凡人之学,谓之曰“务外遗内”,谓之曰“玩物丧志”者,以其不反而求诸理也。求诸理,又岂有内外之可言哉?在心之理,在物之理,一也。天下无性外之物,无心外之理,犹之器受日光,在彼在此,日则一也,不能析之而为二,岂待合之而始一也?(以上《阳明辨》)。
論學書
平日自认,以此心惺然常明者为道心,惟知学者有之,蚩蚩之氓无有也。即其平旦几希,因物感触,倏明倏晦,如金在矿,但可谓之矿,不可谓之金;如水凝冰,但可谓之冰,不可谓之水。而先生乃曰:“僮仆之服役中节者,皆道心也。”初甚疑之,已而体认,忽觉平日所谓惺然常明之心,乃是把捉之意。而蚩蚩之民,有如鸢飞鱼跃,出于任天之使者,反有合于不识不知之帝则,特彼日用不知耳。然则无觉非也,有意亦非也,必以良心之自然者为真,稍涉安排,即非本色矣。(《与许敬菴》)

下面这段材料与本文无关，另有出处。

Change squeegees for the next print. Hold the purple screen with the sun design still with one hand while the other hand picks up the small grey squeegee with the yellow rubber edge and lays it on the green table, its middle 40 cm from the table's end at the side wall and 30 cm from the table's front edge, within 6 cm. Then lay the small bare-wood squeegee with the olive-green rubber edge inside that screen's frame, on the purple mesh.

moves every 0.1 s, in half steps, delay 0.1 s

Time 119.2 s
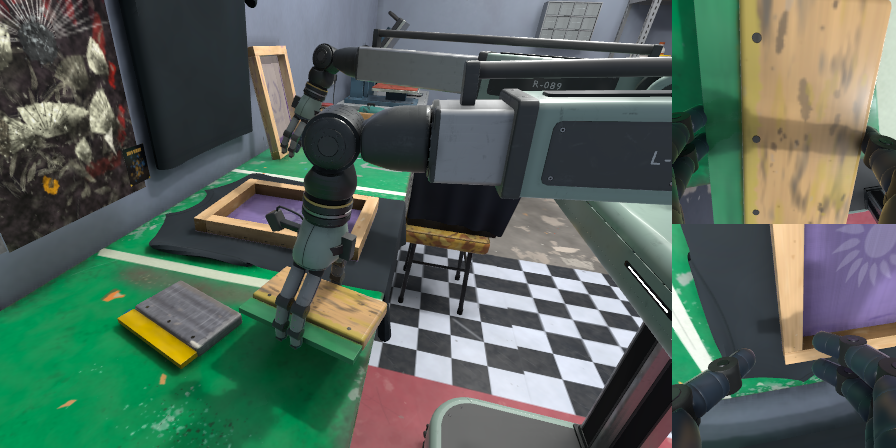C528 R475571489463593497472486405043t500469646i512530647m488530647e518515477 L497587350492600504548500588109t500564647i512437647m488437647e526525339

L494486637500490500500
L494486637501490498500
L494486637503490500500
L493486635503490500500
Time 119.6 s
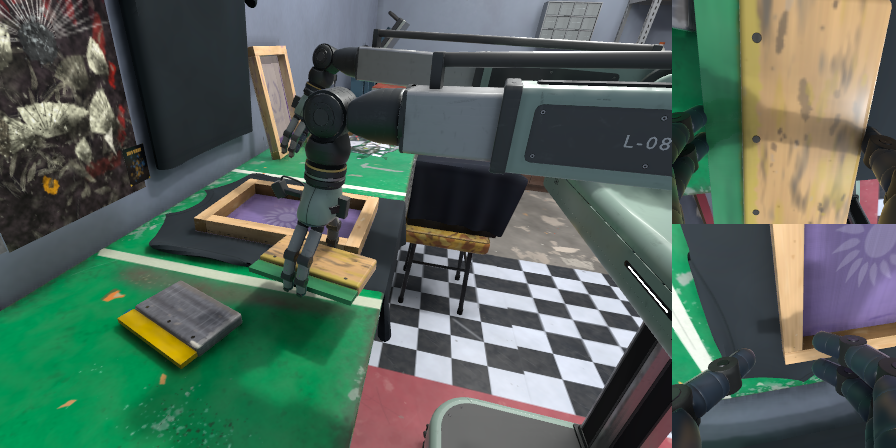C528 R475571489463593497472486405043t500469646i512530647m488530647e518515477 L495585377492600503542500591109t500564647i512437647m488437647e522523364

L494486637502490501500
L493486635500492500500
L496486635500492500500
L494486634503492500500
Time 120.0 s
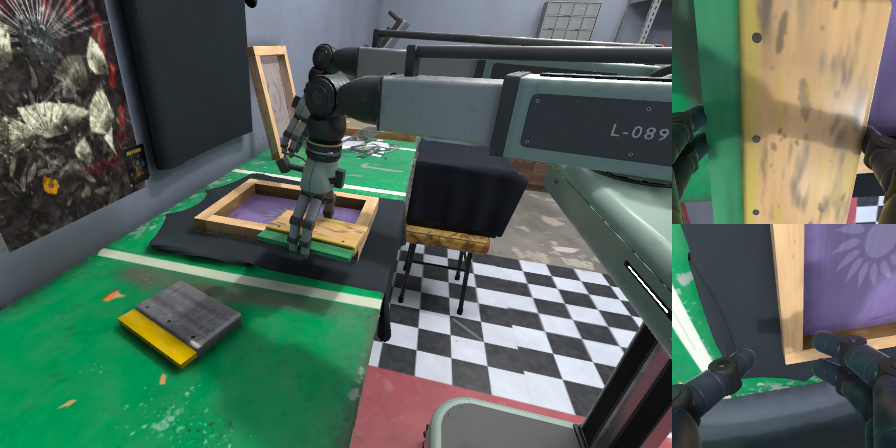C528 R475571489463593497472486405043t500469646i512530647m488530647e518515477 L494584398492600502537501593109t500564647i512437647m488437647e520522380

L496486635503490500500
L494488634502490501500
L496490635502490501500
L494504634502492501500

佛氏所为善,念中善事也,与圣人言善绝不相干。韩子曰:“彼以煦煦为仁,孑孑为义,其小之也固宜。”如佛氏所谓善,其无之也亦宜。
格物之功非一,其要归于知本。知修身为本而本之,天下无余事矣。盖格来格去,知得世间总无身外之理,总无修外之工,正其本,万事理更不向外着一念。如此自然纯乎天理,而无一毫人欲之私,岂不是止至善也?程、朱错认此谓知本是阙文,而谓格致别有传,遂令“修身”、“为本”二节无归着。后世知得此谓知本是原文,而谓格物只格本末,又令格物致知之工无下手。假令一无知识之人,不使读书讲论,如朱子四格法,而专令格本末,其有入乎?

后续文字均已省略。